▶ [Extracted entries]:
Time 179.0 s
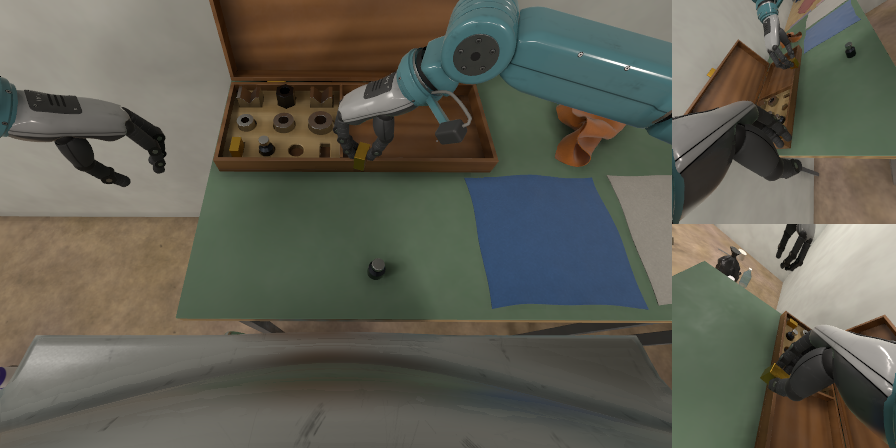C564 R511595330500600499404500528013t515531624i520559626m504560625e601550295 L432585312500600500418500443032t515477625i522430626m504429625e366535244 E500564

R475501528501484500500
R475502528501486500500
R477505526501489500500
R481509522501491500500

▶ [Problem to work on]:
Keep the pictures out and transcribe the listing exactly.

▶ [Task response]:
Time 179.0 s
C564 R511595330500600499404500528013t515531624i520559626m504560625e601550295 L432585312500600500418500443032t515477625i522430626m504429625e366535244 E500564

R475501528501484500500
R475502528501486500500
R477505526501489500500
R481509522501491500500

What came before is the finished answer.